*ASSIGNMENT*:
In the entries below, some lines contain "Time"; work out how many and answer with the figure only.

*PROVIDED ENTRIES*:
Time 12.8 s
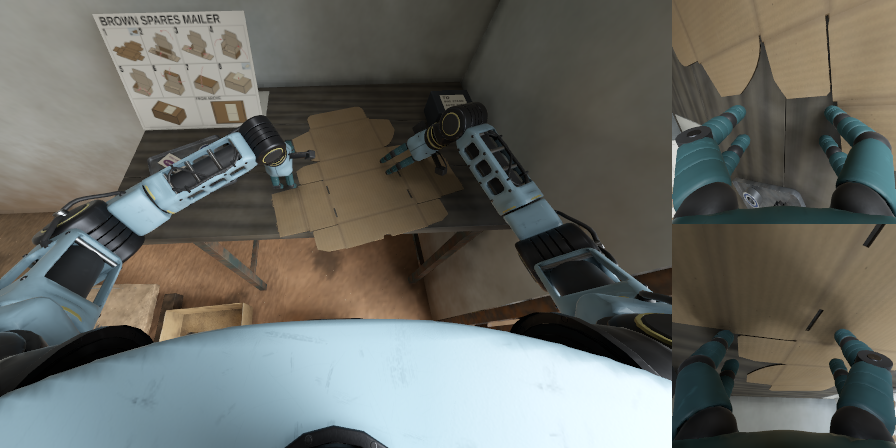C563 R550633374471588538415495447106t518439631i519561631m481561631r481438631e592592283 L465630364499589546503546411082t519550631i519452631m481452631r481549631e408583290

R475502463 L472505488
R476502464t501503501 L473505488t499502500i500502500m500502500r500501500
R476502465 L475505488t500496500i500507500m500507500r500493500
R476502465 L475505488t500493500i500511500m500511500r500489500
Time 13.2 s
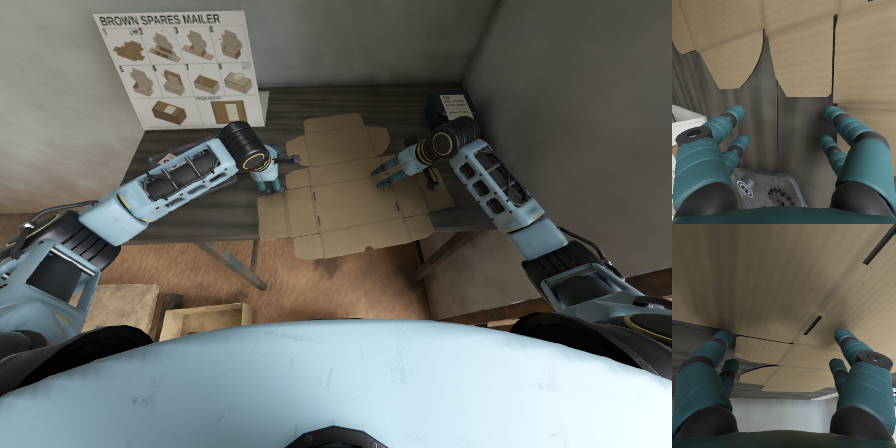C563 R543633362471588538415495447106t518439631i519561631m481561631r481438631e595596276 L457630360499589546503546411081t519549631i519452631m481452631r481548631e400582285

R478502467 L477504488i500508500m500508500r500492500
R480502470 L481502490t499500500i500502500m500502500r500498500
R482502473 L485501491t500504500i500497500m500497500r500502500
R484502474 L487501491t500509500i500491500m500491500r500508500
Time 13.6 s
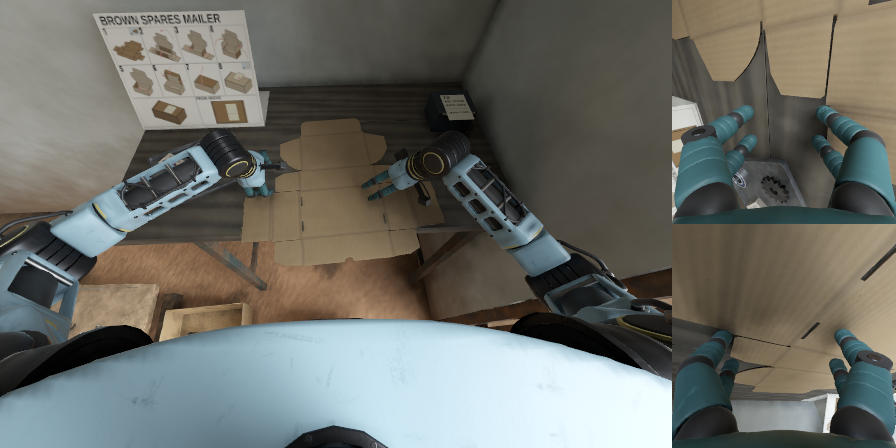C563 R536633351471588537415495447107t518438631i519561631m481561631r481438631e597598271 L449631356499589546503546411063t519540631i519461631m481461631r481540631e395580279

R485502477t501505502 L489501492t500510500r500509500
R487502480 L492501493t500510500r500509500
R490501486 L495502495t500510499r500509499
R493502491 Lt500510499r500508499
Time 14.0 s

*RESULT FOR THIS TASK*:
4